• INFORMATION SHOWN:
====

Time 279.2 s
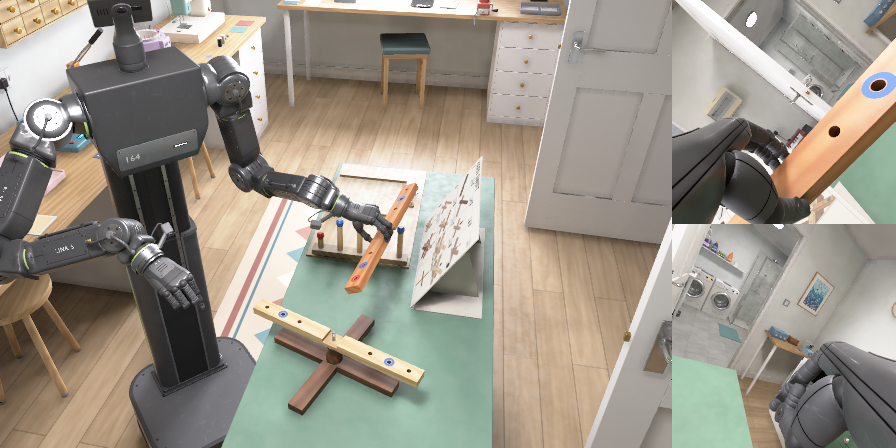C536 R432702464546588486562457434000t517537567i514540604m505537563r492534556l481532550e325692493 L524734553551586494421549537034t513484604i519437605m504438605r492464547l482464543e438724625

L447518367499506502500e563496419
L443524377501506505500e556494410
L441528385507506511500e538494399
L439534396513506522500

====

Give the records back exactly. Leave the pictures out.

Time 279.2 s
C536 R432702464546588486562457434000t517537567i514540604m505537563r492534556l481532550e325692493 L524734553551586494421549537034t513484604i519437605m504438605r492464547l482464543e438724625

L447518367499506502500e563496419
L443524377501506505500e556494410
L441528385507506511500e538494399
L439534396513506522500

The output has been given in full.